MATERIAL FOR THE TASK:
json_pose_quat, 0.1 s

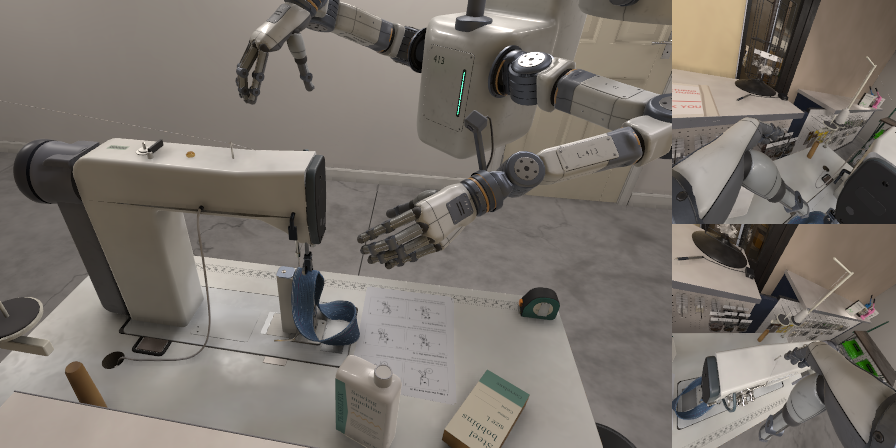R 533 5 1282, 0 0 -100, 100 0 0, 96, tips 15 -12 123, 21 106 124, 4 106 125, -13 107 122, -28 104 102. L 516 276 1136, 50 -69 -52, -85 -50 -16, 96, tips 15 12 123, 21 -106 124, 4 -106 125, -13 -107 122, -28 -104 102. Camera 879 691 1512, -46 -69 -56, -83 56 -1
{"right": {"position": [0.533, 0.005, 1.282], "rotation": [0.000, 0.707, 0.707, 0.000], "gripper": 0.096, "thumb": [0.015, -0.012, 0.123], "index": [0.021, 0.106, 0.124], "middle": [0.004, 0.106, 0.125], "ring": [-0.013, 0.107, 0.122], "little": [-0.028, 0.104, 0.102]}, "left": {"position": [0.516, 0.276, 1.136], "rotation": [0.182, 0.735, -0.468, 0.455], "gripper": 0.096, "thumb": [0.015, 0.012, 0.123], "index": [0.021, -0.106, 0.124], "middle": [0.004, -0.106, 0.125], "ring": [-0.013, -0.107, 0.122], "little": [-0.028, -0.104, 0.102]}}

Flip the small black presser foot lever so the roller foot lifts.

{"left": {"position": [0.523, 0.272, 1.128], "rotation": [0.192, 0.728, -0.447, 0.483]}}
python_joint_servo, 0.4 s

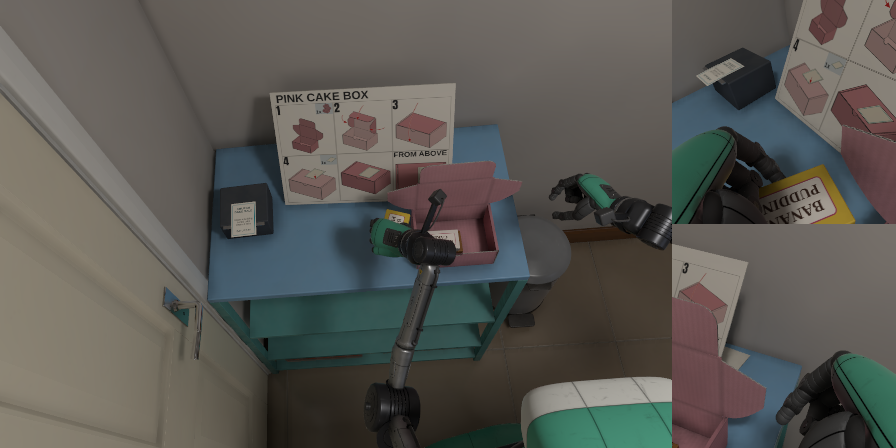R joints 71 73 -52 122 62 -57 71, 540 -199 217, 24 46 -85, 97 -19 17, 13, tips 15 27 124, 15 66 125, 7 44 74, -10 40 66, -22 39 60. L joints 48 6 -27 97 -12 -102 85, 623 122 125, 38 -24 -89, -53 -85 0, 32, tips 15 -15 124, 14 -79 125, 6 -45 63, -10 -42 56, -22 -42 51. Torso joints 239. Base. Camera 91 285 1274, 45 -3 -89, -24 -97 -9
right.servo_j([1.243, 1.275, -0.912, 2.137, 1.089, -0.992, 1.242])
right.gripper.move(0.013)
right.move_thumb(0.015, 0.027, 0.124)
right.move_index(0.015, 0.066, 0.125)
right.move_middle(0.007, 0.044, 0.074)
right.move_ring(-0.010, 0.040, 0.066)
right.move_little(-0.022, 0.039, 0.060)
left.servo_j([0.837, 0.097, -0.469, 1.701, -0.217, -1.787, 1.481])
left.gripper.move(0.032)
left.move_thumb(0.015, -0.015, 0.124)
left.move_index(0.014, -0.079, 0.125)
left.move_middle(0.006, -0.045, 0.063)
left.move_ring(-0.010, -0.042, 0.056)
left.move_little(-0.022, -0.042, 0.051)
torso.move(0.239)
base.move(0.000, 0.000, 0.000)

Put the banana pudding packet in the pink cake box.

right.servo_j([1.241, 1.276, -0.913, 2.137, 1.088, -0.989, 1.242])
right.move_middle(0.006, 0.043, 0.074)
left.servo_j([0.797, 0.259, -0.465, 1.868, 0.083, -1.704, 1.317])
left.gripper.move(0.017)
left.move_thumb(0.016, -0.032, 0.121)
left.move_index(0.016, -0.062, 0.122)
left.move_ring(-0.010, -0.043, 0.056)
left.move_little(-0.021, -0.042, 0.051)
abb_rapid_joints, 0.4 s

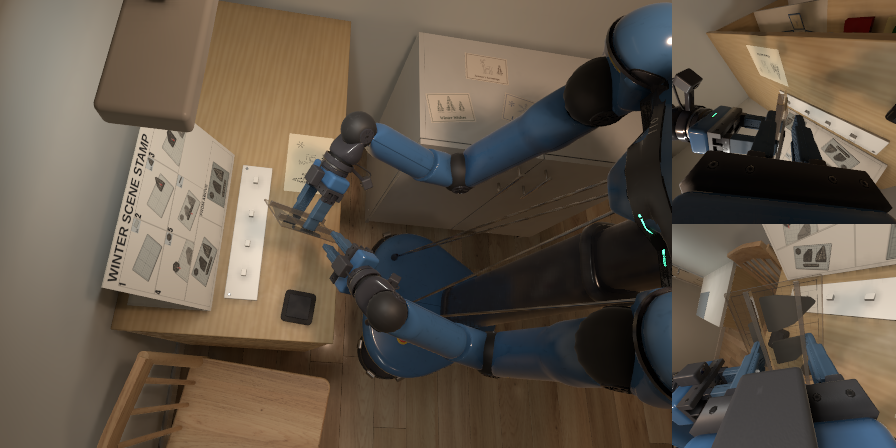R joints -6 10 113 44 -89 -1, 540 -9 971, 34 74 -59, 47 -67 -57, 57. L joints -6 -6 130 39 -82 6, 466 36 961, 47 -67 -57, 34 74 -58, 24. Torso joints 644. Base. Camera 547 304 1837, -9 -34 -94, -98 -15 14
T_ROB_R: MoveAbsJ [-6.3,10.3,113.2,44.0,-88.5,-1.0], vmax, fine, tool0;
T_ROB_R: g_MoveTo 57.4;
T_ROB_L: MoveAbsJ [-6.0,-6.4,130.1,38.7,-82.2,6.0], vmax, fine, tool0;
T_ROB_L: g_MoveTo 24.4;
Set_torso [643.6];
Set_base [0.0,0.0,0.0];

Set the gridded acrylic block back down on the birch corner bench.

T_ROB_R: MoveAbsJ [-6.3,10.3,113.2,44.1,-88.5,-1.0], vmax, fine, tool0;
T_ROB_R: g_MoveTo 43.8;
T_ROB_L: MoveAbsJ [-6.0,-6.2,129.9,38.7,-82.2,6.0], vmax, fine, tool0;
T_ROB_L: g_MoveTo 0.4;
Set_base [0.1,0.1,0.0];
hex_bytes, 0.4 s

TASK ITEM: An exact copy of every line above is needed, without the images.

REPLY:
json_pose_quat, 0.1 s

R 533 5 1282, 0 0 -100, 100 0 0, 96, tips 15 -12 123, 21 106 124, 4 106 125, -13 107 122, -28 104 102. L 516 276 1136, 50 -69 -52, -85 -50 -16, 96, tips 15 12 123, 21 -106 124, 4 -106 125, -13 -107 122, -28 -104 102. Camera 879 691 1512, -46 -69 -56, -83 56 -1
{"right": {"position": [0.533, 0.005, 1.282], "rotation": [0.000, 0.707, 0.707, 0.000], "gripper": 0.096, "thumb": [0.015, -0.012, 0.123], "index": [0.021, 0.106, 0.124], "middle": [0.004, 0.106, 0.125], "ring": [-0.013, 0.107, 0.122], "little": [-0.028, 0.104, 0.102]}, "left": {"position": [0.516, 0.276, 1.136], "rotation": [0.182, 0.735, -0.468, 0.455], "gripper": 0.096, "thumb": [0.015, 0.012, 0.123], "index": [0.021, -0.106, 0.124], "middle": [0.004, -0.106, 0.125], "ring": [-0.013, -0.107, 0.122], "little": [-0.028, -0.104, 0.102]}}

Flip the small black presser foot lever so the roller foot lifts.

{"left": {"position": [0.523, 0.272, 1.128], "rotation": [0.192, 0.728, -0.447, 0.483]}}
python_joint_servo, 0.4 s

R joints 71 73 -52 122 62 -57 71, 540 -199 217, 24 46 -85, 97 -19 17, 13, tips 15 27 124, 15 66 125, 7 44 74, -10 40 66, -22 39 60. L joints 48 6 -27 97 -12 -102 85, 623 122 125, 38 -24 -89, -53 -85 0, 32, tips 15 -15 124, 14 -79 125, 6 -45 63, -10 -42 56, -22 -42 51. Torso joints 239. Base. Camera 91 285 1274, 45 -3 -89, -24 -97 -9
right.servo_j([1.243, 1.275, -0.912, 2.137, 1.089, -0.992, 1.242])
right.gripper.move(0.013)
right.move_thumb(0.015, 0.027, 0.124)
right.move_index(0.015, 0.066, 0.125)
right.move_middle(0.007, 0.044, 0.074)
right.move_ring(-0.010, 0.040, 0.066)
right.move_little(-0.022, 0.039, 0.060)
left.servo_j([0.837, 0.097, -0.469, 1.701, -0.217, -1.787, 1.481])
left.gripper.move(0.032)
left.move_thumb(0.015, -0.015, 0.124)
left.move_index(0.014, -0.079, 0.125)
left.move_middle(0.006, -0.045, 0.063)
left.move_ring(-0.010, -0.042, 0.056)
left.move_little(-0.022, -0.042, 0.051)
torso.move(0.239)
base.move(0.000, 0.000, 0.000)

Put the banana pudding packet in the pink cake box.

right.servo_j([1.241, 1.276, -0.913, 2.137, 1.088, -0.989, 1.242])
right.move_middle(0.006, 0.043, 0.074)
left.servo_j([0.797, 0.259, -0.465, 1.868, 0.083, -1.704, 1.317])
left.gripper.move(0.017)
left.move_thumb(0.016, -0.032, 0.121)
left.move_index(0.016, -0.062, 0.122)
left.move_ring(-0.010, -0.043, 0.056)
left.move_little(-0.021, -0.042, 0.051)
abb_rapid_joints, 0.4 s

R joints -6 10 113 44 -89 -1, 540 -9 971, 34 74 -59, 47 -67 -57, 57. L joints -6 -6 130 39 -82 6, 466 36 961, 47 -67 -57, 34 74 -58, 24. Torso joints 644. Base. Camera 547 304 1837, -9 -34 -94, -98 -15 14
T_ROB_R: MoveAbsJ [-6.3,10.3,113.2,44.0,-88.5,-1.0], vmax, fine, tool0;
T_ROB_R: g_MoveTo 57.4;
T_ROB_L: MoveAbsJ [-6.0,-6.4,130.1,38.7,-82.2,6.0], vmax, fine, tool0;
T_ROB_L: g_MoveTo 24.4;
Set_torso [643.6];
Set_base [0.0,0.0,0.0];

Set the gridded acrylic block back down on the birch corner bench.

T_ROB_R: MoveAbsJ [-6.3,10.3,113.2,44.1,-88.5,-1.0], vmax, fine, tool0;
T_ROB_R: g_MoveTo 43.8;
T_ROB_L: MoveAbsJ [-6.0,-6.2,129.9,38.7,-82.2,6.0], vmax, fine, tool0;
T_ROB_L: g_MoveTo 0.4;
Set_base [0.1,0.1,0.0];
hex_bytes, 0.4 s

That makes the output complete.